By the way, I find The Dark Knight about as serious as a Superbowl commercial, for all its pretensions. Just like this Freddy film, it’s interested in its characters only for their use as audience cattle prods. Nobody aspires to make Jaws anymore, just the 15 second TV spot for Jaws, on loop.
Steven,
Fair points. I think I misunderstood the references too Lynch and Takashi Miike. My problem with the new NOES and things like the Dark Knight is they fall into humourless cliches about “dark” takes on pop-comic ideas. The difference is , I suspect, unlike Wes Craven or Tim Burton, the people who construct -and construct is more apt than direct- these things are not entirely aware of the playful nature of the kind of film they’re making. They’re not English lecturers or gifted cartoonist. They’re hired-hands who’ve learned what to say to get the gig and have seen enough films to put together something acceptable to boss.

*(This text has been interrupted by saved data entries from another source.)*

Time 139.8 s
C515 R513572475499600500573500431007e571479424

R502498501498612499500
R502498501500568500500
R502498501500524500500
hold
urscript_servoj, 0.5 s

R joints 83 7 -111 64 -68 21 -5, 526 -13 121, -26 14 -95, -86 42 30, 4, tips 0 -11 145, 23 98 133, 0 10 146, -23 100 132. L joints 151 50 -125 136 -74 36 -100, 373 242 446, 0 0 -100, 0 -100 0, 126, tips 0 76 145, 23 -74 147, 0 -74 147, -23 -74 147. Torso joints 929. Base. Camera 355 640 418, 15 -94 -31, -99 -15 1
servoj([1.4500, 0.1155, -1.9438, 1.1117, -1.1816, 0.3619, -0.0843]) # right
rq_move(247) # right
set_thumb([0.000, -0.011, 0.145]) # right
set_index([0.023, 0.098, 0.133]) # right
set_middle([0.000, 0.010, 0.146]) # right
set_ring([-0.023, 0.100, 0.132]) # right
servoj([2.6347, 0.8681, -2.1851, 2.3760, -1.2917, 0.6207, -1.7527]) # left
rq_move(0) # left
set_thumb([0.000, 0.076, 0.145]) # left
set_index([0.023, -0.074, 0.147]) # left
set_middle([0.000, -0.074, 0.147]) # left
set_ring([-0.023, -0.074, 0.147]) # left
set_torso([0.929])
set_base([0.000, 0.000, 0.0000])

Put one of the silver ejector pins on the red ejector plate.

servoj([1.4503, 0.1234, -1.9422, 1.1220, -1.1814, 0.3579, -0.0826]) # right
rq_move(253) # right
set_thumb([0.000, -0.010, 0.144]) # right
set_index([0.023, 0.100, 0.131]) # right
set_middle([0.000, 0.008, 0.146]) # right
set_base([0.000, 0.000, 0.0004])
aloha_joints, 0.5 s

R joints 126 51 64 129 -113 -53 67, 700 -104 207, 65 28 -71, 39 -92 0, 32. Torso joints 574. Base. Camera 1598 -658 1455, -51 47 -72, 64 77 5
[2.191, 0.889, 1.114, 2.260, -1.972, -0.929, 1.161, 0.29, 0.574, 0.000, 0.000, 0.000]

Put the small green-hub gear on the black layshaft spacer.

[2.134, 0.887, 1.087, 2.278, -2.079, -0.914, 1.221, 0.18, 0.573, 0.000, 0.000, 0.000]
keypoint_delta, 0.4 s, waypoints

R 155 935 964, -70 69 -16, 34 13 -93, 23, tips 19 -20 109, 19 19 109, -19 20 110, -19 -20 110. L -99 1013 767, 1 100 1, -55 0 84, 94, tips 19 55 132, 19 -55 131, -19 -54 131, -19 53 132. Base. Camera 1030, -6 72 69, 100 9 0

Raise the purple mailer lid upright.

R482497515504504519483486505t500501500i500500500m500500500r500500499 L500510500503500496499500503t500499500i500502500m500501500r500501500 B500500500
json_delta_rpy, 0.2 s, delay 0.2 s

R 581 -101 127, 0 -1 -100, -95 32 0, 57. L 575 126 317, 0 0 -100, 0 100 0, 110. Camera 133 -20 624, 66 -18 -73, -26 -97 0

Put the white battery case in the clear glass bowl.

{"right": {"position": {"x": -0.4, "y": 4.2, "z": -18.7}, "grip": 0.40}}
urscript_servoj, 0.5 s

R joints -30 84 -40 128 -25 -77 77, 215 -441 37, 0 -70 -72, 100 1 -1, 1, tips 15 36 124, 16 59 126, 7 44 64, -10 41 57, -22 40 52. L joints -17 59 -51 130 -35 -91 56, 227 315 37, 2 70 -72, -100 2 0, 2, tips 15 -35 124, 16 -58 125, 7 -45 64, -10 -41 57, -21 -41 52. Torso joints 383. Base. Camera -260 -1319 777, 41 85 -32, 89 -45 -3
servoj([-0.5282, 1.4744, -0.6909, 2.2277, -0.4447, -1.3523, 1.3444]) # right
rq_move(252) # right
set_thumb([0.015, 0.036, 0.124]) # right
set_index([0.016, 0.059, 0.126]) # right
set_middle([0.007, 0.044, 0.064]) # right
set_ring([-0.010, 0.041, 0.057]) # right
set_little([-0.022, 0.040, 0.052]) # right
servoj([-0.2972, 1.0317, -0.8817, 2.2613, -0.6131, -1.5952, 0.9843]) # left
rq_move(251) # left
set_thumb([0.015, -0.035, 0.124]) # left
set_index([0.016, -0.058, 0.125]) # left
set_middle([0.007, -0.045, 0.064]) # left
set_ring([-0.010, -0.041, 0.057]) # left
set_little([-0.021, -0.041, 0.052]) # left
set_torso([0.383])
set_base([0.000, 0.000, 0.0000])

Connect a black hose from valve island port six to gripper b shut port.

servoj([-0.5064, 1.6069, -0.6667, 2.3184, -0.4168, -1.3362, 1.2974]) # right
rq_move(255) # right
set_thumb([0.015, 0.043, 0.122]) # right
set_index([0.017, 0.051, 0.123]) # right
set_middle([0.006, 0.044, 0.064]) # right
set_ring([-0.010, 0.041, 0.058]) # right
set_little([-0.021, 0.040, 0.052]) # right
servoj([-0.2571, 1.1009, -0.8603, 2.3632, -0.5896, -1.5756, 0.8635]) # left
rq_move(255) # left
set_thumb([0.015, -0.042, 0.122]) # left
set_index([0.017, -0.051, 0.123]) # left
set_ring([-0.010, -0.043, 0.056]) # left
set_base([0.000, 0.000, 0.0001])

Most of the life, personality and subtext has been sapped out of mainstream films. It’s what happens when you try the appease rather than entertain film goers and it sadly it works. It’s risk aversion cinema, with the studio as the auteur. What I find odd is that film makers are making fun, bright and commercial films outside of the new studio-system. District 9 and Kick-Ass prove that smart mainstream-minded films can be made, but not within the mainstream. With an almost guaranteed success like NOES 2010 you could have let a director and writers impose some sort of personality on it. But instead the only interesting thing in the film is a by-product of hiring a good actor! You’re absolutely right Jaws could not be made with that level of freedom within the current climate.